Consider a water pump pushing water through a pipe:

We wish to find the energy which the water pump has to expend to keep the water flowing through the pipe. Writing Newton's second law for water flowing out of a cylindrical cross section of it,

$$ F= v \frac{dm}{dt}$$

Now, $$ P = F \cdot v$$

$$ P= v \frac{dm}{dt} v$$

$$ \frac{dm}{dt} = \rho A v$$

$$ P= v^3 \rho A $$

Now the real answer has a factor of half, where in this derivation have I gone wrong?

Answer

The question seeks to evaluate the pump power for a very special case: steady flow in a horizontal pipe with no friction losses where the entrance velocity is small, and where all the pump work goes into creating a constant pressure difference regardless of the flow rate.  The pump power for this special case is not the pump power for a flow network in general, especially considering the change in pump power with flow rate behavior for the commonly used centrifugal pump. Therefore, I provide a general discussion of "flow work" and the application of the Bernoulli equation. Then, at the end of this response I will use the general results to address this special case and reach the same conclusion as other responders to this question; specifically, to explain the ${1 \over 2}$ in the pump power. I include the rather lengthy general discussion to emphasize that the result for the pump power for the special case is not valid in general.

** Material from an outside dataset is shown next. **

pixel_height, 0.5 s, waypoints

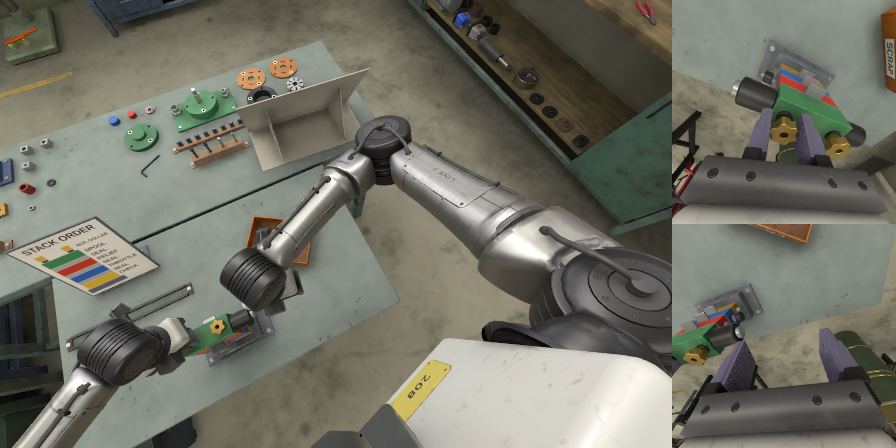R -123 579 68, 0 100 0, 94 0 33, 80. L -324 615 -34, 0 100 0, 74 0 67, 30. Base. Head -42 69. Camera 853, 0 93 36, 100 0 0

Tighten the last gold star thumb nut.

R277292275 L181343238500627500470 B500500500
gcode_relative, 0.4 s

At a position in the pipe where the cross sectional area is $A$ and the fluid velocity is $V$, the rate of energy flow per unit mass is $e_f \dot m_f$ where $e_f$ (J/kg) is the energy per unit mass of the flowing mass $m_f$ (kg), and $\dot m_f$ (kg/sec) is the rate at which mass flows past the cross sectional area $A$. As shown in the figure below, $\dot m_f$ equals $\rho AV$ where $\rho$ is density; $A$ and $V$ can be functions of position. $e_f = h + {V^2 \over 2} + zg$ (J/kg) where $h$ is the enthalpy per unit mass, $V$ the velocity, $z$ the elevation, and $g$ the acceleration of gravity.

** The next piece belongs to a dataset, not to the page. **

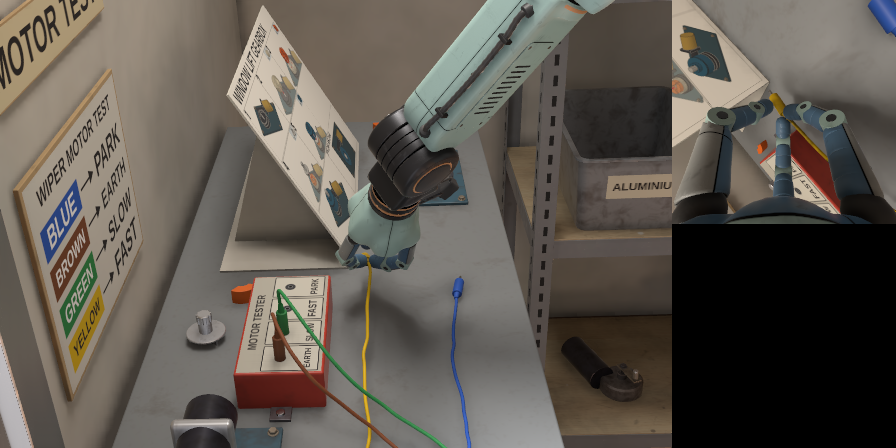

There is "flow work" associated with pushing mass across a boundary. The enthalpy per unit mass is defined as $h = u + p/\rho$ where $u$ is the internal energy per unit mass and $p$ is pressure. The $p/\rho$ term is sometimes called "flow work" since it is the work per unit mass done at the boundary by the fluid following $\Delta m_f$ to push $\Delta m_f$ through the distance $V\Delta t$.

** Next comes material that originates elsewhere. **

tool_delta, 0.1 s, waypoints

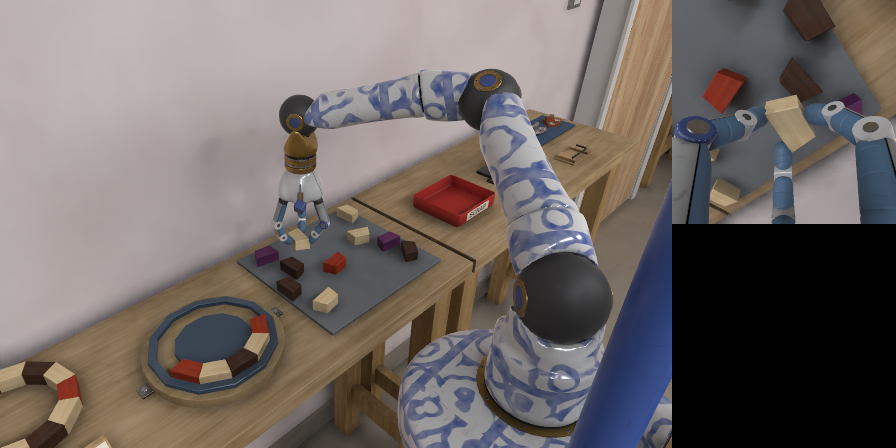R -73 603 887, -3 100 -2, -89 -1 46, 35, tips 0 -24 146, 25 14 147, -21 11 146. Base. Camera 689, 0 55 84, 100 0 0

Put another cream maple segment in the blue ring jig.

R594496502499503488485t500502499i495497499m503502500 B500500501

For details see a good book on basic thermodynamics, such as Thermodynamics by Obert, where the first law of thermodynamics is developed for an open system, defined as one where mass can enter and leave the system.

[![area flow][1]][1]

It is important to understand the previous discussion is for mass flowing across a fixed boundary. In most applications, we are concerned with the change in energy of a system (an open thermodynamic system), defined as a region between boundaries through which mass can flow. Consider a system with a boundary 1 where mass enters and a boundary 2 where mass exits.  The "flow work" per unit mass done by the surroundings on the system due to fluid in the surroundings pushing mass into the system at boundary 1 is $p_1/\rho_1$. The "flow work" per unit mass done by the system on the surroundings due to fluid in the system pushing mass into the surroundings as boundary 2 is $p_2/\rho_2$.  The energy per unit mass entering the system at boundary 1 is $e_{f_\enspace 1}$ and the energy per unit mass exiting the system at boundary 2 is $e_{f_\enspace 2}$.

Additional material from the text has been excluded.